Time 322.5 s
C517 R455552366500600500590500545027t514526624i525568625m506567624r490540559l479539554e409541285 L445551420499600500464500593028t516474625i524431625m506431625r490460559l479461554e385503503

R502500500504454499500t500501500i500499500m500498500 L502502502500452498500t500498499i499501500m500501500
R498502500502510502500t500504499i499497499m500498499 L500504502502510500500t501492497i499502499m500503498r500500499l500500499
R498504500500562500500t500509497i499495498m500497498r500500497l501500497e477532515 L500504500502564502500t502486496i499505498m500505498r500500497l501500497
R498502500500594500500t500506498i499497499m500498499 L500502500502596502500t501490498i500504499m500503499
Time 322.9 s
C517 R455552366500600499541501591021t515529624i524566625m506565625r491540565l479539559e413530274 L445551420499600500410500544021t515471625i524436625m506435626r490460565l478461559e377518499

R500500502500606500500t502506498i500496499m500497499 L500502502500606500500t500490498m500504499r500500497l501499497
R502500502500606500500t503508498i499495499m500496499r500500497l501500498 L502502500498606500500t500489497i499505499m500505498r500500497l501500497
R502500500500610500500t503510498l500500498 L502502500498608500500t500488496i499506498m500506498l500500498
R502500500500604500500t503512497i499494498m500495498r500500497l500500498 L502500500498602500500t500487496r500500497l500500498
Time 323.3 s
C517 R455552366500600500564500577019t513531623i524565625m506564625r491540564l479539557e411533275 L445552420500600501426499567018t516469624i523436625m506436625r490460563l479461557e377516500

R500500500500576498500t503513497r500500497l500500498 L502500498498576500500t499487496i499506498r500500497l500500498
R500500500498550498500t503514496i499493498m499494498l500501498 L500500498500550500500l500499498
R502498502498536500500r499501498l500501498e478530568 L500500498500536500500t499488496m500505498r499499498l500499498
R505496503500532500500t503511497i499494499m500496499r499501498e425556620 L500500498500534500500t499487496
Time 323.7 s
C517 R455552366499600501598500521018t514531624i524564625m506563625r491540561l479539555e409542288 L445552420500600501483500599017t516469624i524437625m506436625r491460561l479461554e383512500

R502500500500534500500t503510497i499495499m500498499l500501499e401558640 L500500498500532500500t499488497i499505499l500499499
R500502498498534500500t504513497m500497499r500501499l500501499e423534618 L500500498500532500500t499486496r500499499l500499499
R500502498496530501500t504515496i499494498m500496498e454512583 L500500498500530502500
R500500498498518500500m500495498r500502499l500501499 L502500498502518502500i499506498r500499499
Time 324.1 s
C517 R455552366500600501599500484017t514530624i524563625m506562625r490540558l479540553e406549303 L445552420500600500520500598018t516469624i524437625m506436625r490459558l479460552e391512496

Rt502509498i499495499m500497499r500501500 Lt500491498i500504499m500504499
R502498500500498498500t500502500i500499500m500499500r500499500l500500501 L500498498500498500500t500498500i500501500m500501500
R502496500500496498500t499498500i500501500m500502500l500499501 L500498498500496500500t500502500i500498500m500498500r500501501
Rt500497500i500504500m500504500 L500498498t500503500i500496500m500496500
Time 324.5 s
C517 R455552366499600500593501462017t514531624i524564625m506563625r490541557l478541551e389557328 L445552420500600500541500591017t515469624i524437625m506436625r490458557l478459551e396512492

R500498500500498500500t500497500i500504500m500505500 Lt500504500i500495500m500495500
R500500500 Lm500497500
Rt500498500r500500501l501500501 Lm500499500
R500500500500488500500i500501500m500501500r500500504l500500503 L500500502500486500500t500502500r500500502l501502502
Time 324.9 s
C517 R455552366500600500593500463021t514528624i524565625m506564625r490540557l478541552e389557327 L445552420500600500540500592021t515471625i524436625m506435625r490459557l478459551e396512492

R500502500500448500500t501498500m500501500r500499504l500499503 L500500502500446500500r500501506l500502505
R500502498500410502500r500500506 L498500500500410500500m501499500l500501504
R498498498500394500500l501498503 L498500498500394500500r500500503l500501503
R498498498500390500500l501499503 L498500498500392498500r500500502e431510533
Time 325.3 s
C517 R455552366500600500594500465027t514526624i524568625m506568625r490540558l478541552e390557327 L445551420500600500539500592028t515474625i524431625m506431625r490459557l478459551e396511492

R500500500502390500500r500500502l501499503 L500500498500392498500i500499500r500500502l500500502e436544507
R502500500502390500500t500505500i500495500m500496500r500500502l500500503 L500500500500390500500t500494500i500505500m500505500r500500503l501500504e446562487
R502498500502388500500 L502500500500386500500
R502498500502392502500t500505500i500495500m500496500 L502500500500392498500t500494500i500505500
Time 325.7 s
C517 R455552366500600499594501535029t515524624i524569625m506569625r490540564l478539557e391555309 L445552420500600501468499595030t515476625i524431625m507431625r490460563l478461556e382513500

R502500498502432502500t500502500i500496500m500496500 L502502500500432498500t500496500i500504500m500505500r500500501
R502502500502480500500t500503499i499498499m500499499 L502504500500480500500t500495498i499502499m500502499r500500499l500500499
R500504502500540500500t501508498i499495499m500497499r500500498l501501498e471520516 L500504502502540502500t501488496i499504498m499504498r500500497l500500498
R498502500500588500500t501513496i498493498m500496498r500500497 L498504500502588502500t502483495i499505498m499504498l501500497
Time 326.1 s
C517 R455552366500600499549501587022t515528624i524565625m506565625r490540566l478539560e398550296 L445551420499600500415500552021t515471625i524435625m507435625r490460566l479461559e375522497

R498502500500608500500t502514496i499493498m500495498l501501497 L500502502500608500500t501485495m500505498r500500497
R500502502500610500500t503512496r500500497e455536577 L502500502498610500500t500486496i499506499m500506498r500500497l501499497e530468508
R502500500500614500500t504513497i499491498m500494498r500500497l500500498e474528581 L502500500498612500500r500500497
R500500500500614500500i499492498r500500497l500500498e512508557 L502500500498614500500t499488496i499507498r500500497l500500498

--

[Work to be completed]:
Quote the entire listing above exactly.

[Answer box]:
Time 322.5 s
C517 R455552366500600500590500545027t514526624i525568625m506567624r490540559l479539554e409541285 L445551420499600500464500593028t516474625i524431625m506431625r490460559l479461554e385503503

R502500500504454499500t500501500i500499500m500498500 L502502502500452498500t500498499i499501500m500501500
R498502500502510502500t500504499i499497499m500498499 L500504502502510500500t501492497i499502499m500503498r500500499l500500499
R498504500500562500500t500509497i499495498m500497498r500500497l501500497e477532515 L500504500502564502500t502486496i499505498m500505498r500500497l501500497
R498502500500594500500t500506498i499497499m500498499 L500502500502596502500t501490498i500504499m500503499
Time 322.9 s
C517 R455552366500600499541501591021t515529624i524566625m506565625r491540565l479539559e413530274 L445551420499600500410500544021t515471625i524436625m506435626r490460565l478461559e377518499

R500500502500606500500t502506498i500496499m500497499 L500502502500606500500t500490498m500504499r500500497l501499497
R502500502500606500500t503508498i499495499m500496499r500500497l501500498 L502502500498606500500t500489497i499505499m500505498r500500497l501500497
R502500500500610500500t503510498l500500498 L502502500498608500500t500488496i499506498m500506498l500500498
R502500500500604500500t503512497i499494498m500495498r500500497l500500498 L502500500498602500500t500487496r500500497l500500498
Time 323.3 s
C517 R455552366500600500564500577019t513531623i524565625m506564625r491540564l479539557e411533275 L445552420500600501426499567018t516469624i523436625m506436625r490460563l479461557e377516500

R500500500500576498500t503513497r500500497l500500498 L502500498498576500500t499487496i499506498r500500497l500500498
R500500500498550498500t503514496i499493498m499494498l500501498 L500500498500550500500l500499498
R502498502498536500500r499501498l500501498e478530568 L500500498500536500500t499488496m500505498r499499498l500499498
R505496503500532500500t503511497i499494499m500496499r499501498e425556620 L500500498500534500500t499487496
Time 323.7 s
C517 R455552366499600501598500521018t514531624i524564625m506563625r491540561l479539555e409542288 L445552420500600501483500599017t516469624i524437625m506436625r491460561l479461554e383512500

R502500500500534500500t503510497i499495499m500498499l500501499e401558640 L500500498500532500500t499488497i499505499l500499499
R500502498498534500500t504513497m500497499r500501499l500501499e423534618 L500500498500532500500t499486496r500499499l500499499
R500502498496530501500t504515496i499494498m500496498e454512583 L500500498500530502500
R500500498498518500500m500495498r500502499l500501499 L502500498502518502500i499506498r500499499
Time 324.1 s
C517 R455552366500600501599500484017t514530624i524563625m506562625r490540558l479540553e406549303 L445552420500600500520500598018t516469624i524437625m506436625r490459558l479460552e391512496

Rt502509498i499495499m500497499r500501500 Lt500491498i500504499m500504499
R502498500500498498500t500502500i500499500m500499500r500499500l500500501 L500498498500498500500t500498500i500501500m500501500
R502496500500496498500t499498500i500501500m500502500l500499501 L500498498500496500500t500502500i500498500m500498500r500501501
Rt500497500i500504500m500504500 L500498498t500503500i500496500m500496500
Time 324.5 s
C517 R455552366499600500593501462017t514531624i524564625m506563625r490541557l478541551e389557328 L445552420500600500541500591017t515469624i524437625m506436625r490458557l478459551e396512492

R500498500500498500500t500497500i500504500m500505500 Lt500504500i500495500m500495500
R500500500 Lm500497500
Rt500498500r500500501l501500501 Lm500499500
R500500500500488500500i500501500m500501500r500500504l500500503 L500500502500486500500t500502500r500500502l501502502
Time 324.9 s
C517 R455552366500600500593500463021t514528624i524565625m506564625r490540557l478541552e389557327 L445552420500600500540500592021t515471625i524436625m506435625r490459557l478459551e396512492

R500502500500448500500t501498500m500501500r500499504l500499503 L500500502500446500500r500501506l500502505
R500502498500410502500r500500506 L498500500500410500500m501499500l500501504
R498498498500394500500l501498503 L498500498500394500500r500500503l500501503
R498498498500390500500l501499503 L498500498500392498500r500500502e431510533
Time 325.3 s
C517 R455552366500600500594500465027t514526624i524568625m506568625r490540558l478541552e390557327 L445551420500600500539500592028t515474625i524431625m506431625r490459557l478459551e396511492

R500500500502390500500r500500502l501499503 L500500498500392498500i500499500r500500502l500500502e436544507
R502500500502390500500t500505500i500495500m500496500r500500502l500500503 L500500500500390500500t500494500i500505500m500505500r500500503l501500504e446562487
R502498500502388500500 L502500500500386500500
R502498500502392502500t500505500i500495500m500496500 L502500500500392498500t500494500i500505500
Time 325.7 s
C517 R455552366500600499594501535029t515524624i524569625m506569625r490540564l478539557e391555309 L445552420500600501468499595030t515476625i524431625m507431625r490460563l478461556e382513500

R502500498502432502500t500502500i500496500m500496500 L502502500500432498500t500496500i500504500m500505500r500500501
R502502500502480500500t500503499i499498499m500499499 L502504500500480500500t500495498i499502499m500502499r500500499l500500499
R500504502500540500500t501508498i499495499m500497499r500500498l501501498e471520516 L500504502502540502500t501488496i499504498m499504498r500500497l500500498
R498502500500588500500t501513496i498493498m500496498r500500497 L498504500502588502500t502483495i499505498m499504498l501500497
Time 326.1 s
C517 R455552366500600499549501587022t515528624i524565625m506565625r490540566l478539560e398550296 L445551420499600500415500552021t515471625i524435625m507435625r490460566l479461559e375522497

R498502500500608500500t502514496i499493498m500495498l501501497 L500502502500608500500t501485495m500505498r500500497
R500502502500610500500t503512496r500500497e455536577 L502500502498610500500t500486496i499506499m500506498r500500497l501499497e530468508
R502500500500614500500t504513497i499491498m500494498r500500497l500500498e474528581 L502500500498612500500r500500497
R500500500500614500500i499492498r500500497l500500498e512508557 L502500500498614500500t499488496i499507498r500500497l500500498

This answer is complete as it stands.